Inspired by Australian Plain Cookery by a Practical Cook, 1882.
import requests
from textblob import TextBlob
import re
import random
import pandas as pd
from IPython.display import display, HTML
import nltk
nltk.download('stopwords')
nltk.download('punkt')
nltk.download('averaged_perceptron_tagger')
# The Cloudstor URL links to the repository of OCRd text from Trove digitised books
CLOUDSTOR_URL = 'https://cloudstor.aarnet.edu.au/plus/s/ugiw3gdijSKaoTL'
# File name of the cookery book
text_file = 'australian-plain-cookery-by-a-practical-cook-nla.obj-579917051.txt'
First we procure a recipe book.
# Download the text of the book
response = requests.get(f'{CLOUDSTOR_URL}/download?files={text_file}')
Then we slice and dice the words to create a new TextBlob.
# Create a TextBlob using the text
blob = TextBlob(response.text)
Carefully we remove the nouns and the verbs, discarding any that are spoiled.
# Get the verbs filtering out short words and those including non-alpha characters.
# 'VBD' is the part of speech tag for a past tense verb
verbs = [w.title() for w, t in blob.tags if t == 'VBD' and len(w) > 3 and w.isalpha()]
# Get the nouns filtering out short words and those including non-alpha characters.
# NNP is the POS tag for proper nouns
nouns = [w.title() for w, t in blob.tags if t.startswith('NNP') and len(w) > 3 and w.isalpha()]
Now it is necessary to prepare the sentences. First extract them from the blob. Discard any that seem ill-formed.
# Get the sentences from the blob
# Uses a regexp to exclude those that include anything other than standard letters, numbers, and punctuation.
sentences = [str(s).replace('\n', ' ') for s in blob.sentences if re.match(r'^[a-zA-Z\s\-,\.;0-9\'&\(\):]*$', str(s))]
The sentences now need to be divided, to separate out the titles, which are recognised by their case.

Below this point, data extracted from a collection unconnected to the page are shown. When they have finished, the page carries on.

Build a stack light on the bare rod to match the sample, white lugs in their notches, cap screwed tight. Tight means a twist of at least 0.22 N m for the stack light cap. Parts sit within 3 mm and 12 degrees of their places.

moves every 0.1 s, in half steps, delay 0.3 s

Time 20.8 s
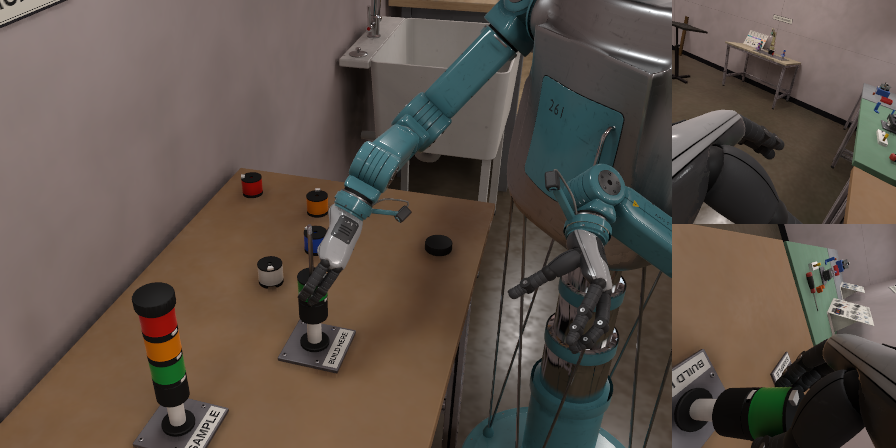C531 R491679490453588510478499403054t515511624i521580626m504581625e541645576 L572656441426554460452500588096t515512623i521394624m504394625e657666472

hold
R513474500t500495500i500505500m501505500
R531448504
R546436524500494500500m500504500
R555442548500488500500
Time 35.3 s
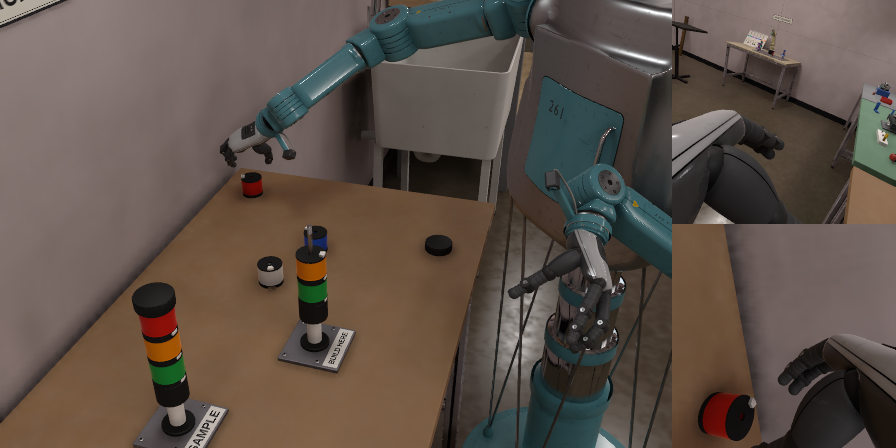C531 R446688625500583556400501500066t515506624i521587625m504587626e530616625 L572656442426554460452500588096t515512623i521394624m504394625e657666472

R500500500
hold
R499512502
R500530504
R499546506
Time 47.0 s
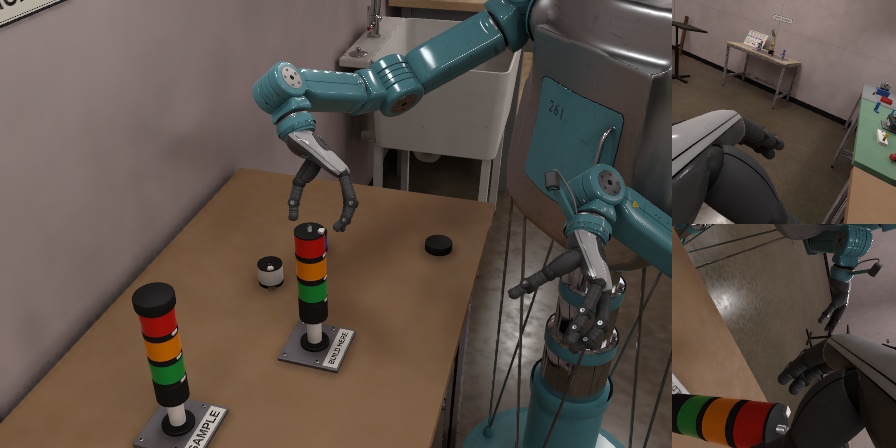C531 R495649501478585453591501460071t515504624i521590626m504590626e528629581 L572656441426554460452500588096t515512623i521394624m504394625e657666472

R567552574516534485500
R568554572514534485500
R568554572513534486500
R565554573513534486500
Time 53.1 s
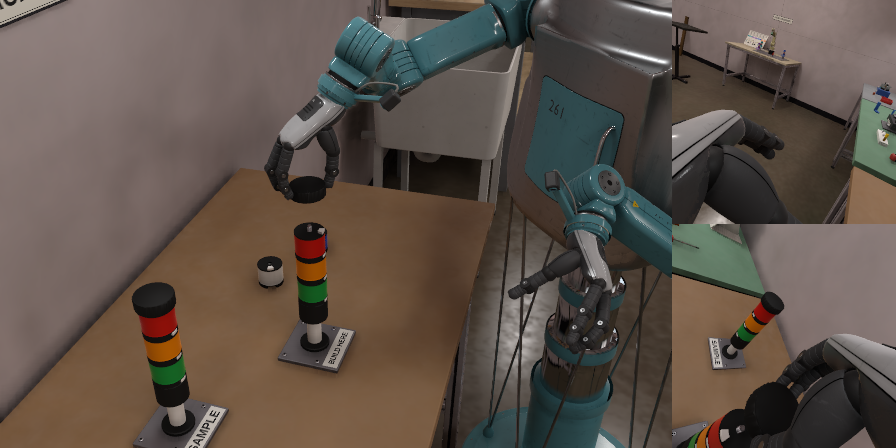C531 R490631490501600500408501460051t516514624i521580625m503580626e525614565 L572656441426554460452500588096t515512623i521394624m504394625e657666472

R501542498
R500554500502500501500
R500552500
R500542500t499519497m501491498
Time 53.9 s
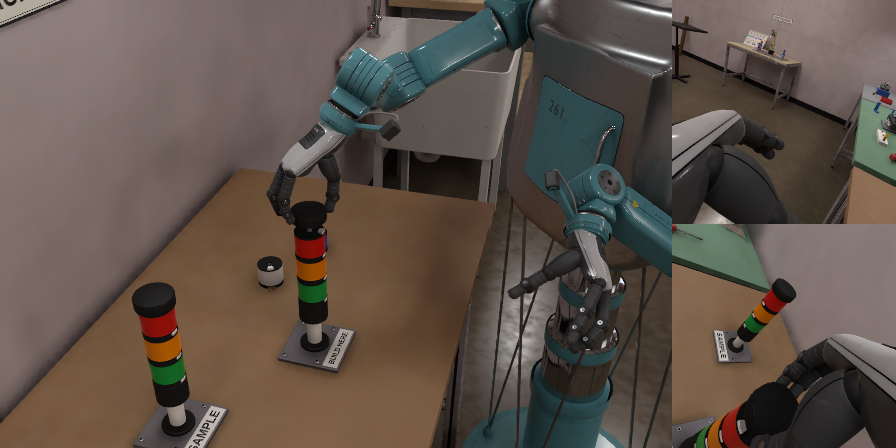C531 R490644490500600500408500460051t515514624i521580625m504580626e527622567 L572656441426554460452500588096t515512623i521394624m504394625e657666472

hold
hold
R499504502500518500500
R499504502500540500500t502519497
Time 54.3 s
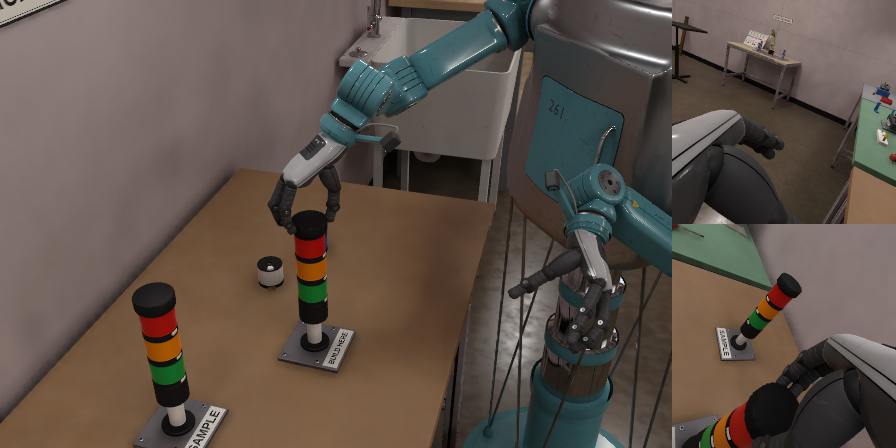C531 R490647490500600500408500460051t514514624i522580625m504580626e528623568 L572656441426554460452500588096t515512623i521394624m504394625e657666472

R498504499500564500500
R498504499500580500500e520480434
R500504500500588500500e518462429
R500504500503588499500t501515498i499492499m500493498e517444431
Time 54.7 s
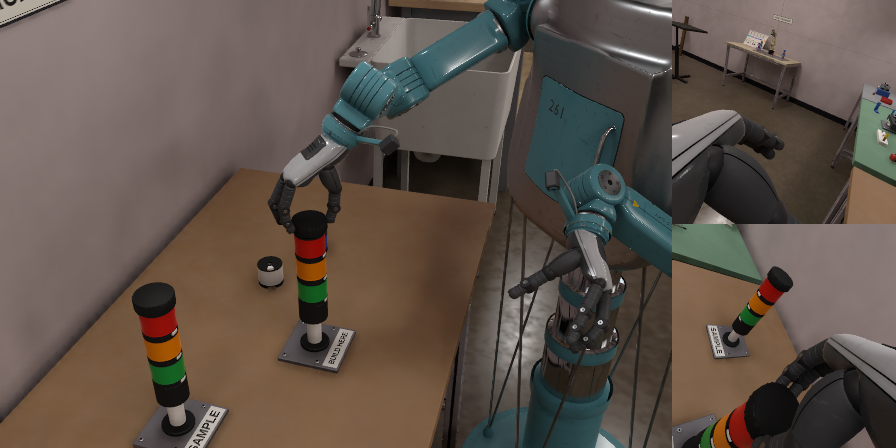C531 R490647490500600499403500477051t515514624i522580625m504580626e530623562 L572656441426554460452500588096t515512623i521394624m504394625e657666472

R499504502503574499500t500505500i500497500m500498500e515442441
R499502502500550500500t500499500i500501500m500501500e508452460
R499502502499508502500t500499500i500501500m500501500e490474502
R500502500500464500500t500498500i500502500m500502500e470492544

# Titles in this cookbook are in uppercase, so we can separate them out from the rest of the sentences.
titles = [s for s in sentences if s.strip('.').isupper()]
sentences = [s for s in sentences if not s.strip('.').isupper()]
Now we are ready to start cooking!
def recipe_maker(num=5):
html = ''
# Get a random title
title = random.choice(titles)
html = f'<h4>{title}</h4>'
html += '<h5>Ingredients:</h5>'
html += '<ol>'
for n in range(1, num + 1):
# Make a random selection from the nouns & verbs
html += f'<li>{random.choice(verbs)} {random.choice(nouns)}</li>'
html += '</ol>'
html += '<h5>Method:</h5>'
# Get random sentences and combine
html += f'<p>{" ".join(random.sample(sentences, num))}</p>'
display(HTML(html))
recipe_maker(6)
In carving a large fish, as here engraved, cut thin slices, as from A to B, and help with it pieces of the belly, in the direction marked from C to D ; the best flavoured is the upper or thick part. Take two pounds of fat bacon, and a pound and a half of beef suet. When you put in the vegetables, cover all closely, and do not use for at least six weeks. Lay in cold water, and when it boils simmer for eight or ten minutes. Add one onion, three sage leaves, some whole pepper, and a little salt in three pints of water. Edge and cover with short crust, and ornament the edges.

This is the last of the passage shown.